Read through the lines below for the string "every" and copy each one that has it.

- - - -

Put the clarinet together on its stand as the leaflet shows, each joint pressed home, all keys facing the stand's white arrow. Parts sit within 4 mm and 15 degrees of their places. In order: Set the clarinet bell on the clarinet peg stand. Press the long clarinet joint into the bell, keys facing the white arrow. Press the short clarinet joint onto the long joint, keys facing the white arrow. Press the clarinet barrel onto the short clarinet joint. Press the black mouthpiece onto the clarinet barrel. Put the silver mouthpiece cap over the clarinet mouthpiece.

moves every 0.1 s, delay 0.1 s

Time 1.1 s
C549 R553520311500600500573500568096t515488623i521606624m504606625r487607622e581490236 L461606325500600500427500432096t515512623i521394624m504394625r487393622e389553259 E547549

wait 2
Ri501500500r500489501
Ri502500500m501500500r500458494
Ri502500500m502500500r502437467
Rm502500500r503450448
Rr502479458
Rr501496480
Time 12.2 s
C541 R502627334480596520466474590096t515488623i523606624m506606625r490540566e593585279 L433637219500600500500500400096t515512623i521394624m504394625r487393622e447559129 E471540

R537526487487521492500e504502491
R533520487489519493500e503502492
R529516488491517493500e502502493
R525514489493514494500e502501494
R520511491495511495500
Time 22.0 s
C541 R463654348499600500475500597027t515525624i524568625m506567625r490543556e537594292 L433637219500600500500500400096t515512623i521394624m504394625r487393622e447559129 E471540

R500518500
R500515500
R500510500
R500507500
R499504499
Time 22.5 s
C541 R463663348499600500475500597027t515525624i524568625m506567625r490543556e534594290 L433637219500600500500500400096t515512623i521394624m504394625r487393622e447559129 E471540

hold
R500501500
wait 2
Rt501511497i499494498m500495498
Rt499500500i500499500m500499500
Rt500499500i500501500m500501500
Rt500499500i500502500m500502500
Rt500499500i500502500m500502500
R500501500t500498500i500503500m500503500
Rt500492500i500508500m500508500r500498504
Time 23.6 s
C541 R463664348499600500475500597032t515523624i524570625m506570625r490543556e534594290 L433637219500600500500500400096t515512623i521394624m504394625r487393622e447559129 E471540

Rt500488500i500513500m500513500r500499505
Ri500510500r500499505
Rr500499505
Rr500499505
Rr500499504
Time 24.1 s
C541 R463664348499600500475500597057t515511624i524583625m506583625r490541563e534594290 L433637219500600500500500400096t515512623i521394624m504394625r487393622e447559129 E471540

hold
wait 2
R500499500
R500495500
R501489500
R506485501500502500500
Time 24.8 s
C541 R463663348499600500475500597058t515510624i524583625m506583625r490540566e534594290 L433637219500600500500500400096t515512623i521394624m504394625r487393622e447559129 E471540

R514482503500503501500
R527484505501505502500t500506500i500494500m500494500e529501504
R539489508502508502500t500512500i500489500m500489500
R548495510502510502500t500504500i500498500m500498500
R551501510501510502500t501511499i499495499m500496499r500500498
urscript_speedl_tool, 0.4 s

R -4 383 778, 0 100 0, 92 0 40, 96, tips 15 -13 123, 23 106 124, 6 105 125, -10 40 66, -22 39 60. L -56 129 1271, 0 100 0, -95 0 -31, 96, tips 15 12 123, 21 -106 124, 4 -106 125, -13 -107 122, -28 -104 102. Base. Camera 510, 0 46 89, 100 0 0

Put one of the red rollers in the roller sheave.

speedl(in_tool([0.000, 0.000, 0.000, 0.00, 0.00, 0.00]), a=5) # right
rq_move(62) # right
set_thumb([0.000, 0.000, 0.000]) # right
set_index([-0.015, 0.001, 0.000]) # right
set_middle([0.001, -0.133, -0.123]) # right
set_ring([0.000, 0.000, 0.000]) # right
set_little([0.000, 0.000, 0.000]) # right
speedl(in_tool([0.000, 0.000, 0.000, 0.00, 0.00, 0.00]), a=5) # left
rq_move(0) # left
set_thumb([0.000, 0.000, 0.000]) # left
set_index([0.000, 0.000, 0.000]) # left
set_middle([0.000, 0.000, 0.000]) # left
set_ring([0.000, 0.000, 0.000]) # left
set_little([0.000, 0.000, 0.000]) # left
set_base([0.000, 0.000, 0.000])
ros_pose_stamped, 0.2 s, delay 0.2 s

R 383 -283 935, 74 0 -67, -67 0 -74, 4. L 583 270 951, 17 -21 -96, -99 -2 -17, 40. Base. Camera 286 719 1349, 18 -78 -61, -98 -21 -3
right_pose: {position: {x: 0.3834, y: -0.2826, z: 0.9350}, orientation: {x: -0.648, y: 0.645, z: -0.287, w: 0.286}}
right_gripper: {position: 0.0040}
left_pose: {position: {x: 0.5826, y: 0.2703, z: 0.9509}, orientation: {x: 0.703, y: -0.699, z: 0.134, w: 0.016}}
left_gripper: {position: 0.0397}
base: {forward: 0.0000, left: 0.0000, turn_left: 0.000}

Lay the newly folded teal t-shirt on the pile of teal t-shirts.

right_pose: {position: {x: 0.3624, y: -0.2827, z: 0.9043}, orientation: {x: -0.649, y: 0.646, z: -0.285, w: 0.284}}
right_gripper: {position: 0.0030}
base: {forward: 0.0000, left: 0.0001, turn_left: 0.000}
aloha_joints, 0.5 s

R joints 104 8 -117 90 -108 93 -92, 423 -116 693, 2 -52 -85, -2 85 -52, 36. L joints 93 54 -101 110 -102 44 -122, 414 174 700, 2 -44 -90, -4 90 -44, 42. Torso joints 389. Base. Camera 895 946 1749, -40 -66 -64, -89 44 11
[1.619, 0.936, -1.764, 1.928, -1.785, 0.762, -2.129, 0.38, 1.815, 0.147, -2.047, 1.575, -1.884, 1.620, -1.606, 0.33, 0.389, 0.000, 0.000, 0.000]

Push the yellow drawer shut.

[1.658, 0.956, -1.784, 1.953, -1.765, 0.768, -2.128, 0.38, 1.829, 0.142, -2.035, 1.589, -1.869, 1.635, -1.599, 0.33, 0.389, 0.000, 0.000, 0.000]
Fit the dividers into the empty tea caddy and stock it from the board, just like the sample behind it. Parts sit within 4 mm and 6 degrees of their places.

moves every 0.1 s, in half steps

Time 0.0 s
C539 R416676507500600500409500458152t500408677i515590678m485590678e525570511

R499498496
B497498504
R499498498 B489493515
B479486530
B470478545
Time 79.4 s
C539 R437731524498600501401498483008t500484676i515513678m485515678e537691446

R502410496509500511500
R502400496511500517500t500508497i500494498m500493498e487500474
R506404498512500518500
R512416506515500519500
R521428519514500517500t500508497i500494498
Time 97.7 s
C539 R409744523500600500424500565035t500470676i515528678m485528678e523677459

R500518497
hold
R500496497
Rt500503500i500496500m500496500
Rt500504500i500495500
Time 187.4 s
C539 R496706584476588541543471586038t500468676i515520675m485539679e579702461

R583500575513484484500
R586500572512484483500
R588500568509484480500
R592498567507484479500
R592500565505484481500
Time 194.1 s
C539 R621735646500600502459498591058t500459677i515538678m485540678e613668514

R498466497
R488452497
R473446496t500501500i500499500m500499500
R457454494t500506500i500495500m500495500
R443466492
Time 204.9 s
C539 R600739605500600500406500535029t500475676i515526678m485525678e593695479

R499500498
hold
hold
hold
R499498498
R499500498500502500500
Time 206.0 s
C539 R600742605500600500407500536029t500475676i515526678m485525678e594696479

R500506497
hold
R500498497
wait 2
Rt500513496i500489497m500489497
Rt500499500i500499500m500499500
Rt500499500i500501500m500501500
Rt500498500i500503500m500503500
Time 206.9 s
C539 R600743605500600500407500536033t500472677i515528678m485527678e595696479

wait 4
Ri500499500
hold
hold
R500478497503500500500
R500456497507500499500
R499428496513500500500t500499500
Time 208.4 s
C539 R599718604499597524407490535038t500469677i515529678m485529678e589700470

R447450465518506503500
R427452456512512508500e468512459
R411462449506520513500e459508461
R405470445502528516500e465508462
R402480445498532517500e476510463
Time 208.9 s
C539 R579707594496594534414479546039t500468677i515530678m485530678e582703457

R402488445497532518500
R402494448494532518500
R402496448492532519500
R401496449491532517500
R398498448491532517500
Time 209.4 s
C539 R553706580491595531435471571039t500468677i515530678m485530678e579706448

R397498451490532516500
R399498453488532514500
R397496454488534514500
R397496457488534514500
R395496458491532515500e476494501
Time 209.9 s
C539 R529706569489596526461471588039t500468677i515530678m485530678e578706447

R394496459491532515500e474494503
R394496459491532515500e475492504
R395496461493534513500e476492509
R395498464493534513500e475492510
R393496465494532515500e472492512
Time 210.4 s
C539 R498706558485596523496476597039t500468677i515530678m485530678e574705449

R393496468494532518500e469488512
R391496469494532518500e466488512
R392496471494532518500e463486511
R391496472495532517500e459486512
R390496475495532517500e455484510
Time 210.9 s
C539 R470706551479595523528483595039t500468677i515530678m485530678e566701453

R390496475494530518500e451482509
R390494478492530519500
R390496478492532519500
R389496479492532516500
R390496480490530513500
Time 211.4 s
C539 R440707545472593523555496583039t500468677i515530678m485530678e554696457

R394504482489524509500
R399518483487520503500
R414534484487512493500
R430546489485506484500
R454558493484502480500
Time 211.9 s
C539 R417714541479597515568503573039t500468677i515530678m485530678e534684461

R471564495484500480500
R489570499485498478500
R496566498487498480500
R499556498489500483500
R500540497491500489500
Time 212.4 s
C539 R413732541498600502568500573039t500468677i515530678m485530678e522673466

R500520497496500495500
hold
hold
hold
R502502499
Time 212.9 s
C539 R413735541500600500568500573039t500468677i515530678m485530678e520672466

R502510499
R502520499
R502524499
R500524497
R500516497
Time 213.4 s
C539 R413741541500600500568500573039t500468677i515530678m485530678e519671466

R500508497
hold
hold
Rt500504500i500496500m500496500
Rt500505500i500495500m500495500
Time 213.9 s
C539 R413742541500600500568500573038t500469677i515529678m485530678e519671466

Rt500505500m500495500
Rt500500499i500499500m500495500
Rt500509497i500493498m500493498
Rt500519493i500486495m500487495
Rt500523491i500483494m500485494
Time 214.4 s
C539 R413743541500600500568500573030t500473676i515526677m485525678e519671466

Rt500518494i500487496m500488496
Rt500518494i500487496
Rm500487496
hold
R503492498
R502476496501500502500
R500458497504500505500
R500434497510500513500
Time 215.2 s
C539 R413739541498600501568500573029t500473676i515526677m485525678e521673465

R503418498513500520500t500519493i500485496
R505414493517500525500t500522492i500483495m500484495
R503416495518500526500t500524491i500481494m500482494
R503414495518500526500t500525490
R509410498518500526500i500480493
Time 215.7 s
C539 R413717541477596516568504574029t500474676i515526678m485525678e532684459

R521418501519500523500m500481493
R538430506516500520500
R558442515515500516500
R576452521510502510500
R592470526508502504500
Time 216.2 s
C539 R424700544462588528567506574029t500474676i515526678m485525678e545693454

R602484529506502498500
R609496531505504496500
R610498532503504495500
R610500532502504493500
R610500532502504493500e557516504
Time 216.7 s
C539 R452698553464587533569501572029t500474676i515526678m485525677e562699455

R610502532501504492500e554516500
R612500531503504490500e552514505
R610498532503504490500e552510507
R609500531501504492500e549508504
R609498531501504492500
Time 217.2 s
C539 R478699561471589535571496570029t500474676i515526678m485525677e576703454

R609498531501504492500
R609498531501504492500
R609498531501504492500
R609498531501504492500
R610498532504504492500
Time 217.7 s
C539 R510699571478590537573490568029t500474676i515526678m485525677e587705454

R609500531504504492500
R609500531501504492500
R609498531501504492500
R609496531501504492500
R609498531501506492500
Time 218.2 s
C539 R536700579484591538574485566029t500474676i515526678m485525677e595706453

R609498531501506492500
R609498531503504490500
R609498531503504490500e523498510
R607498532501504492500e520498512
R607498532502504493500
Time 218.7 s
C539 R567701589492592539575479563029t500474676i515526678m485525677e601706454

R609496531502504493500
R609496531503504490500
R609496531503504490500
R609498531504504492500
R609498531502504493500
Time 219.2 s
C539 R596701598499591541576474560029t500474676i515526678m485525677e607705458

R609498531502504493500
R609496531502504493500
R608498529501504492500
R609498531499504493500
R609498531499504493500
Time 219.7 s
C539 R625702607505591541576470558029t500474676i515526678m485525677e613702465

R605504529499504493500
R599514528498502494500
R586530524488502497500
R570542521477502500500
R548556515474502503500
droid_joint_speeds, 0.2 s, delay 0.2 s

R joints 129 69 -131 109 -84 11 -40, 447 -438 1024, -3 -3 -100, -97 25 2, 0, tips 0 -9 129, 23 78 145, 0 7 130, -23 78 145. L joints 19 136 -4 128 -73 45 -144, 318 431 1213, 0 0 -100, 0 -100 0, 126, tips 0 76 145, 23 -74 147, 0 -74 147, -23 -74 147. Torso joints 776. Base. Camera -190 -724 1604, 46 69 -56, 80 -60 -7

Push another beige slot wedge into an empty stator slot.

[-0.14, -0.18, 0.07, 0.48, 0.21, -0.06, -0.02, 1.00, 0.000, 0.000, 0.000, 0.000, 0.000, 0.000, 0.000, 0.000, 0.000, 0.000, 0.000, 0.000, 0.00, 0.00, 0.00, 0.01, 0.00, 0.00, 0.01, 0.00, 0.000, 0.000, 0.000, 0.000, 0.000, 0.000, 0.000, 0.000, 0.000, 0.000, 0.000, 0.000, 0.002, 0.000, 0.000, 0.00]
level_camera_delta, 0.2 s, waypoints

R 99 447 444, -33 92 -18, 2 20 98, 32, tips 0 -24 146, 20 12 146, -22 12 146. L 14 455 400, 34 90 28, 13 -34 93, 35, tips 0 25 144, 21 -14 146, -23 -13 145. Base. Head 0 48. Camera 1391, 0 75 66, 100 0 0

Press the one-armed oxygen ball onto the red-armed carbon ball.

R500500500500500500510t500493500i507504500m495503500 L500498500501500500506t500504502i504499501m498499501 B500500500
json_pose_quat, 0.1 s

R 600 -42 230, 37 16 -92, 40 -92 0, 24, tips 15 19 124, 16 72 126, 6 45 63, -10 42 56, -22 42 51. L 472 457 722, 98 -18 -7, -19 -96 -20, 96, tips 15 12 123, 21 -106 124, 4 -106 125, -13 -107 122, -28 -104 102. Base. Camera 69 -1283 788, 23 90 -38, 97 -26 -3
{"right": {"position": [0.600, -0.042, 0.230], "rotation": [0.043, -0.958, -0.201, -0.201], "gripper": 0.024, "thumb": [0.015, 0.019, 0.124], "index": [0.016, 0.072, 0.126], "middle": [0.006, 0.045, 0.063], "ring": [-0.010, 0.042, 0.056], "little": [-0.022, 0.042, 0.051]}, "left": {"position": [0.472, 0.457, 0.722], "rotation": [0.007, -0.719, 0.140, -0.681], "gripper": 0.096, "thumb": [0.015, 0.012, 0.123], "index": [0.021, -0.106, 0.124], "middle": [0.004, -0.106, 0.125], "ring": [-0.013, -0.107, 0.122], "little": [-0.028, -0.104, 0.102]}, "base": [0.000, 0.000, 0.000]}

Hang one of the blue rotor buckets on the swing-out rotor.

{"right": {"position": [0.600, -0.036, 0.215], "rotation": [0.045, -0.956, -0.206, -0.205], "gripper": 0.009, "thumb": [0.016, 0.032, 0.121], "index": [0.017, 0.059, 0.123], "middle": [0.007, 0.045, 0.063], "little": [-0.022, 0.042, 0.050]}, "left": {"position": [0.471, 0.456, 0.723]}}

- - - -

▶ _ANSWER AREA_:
moves every 0.1 s, delay 0.1 s
moves every 0.1 s, in half steps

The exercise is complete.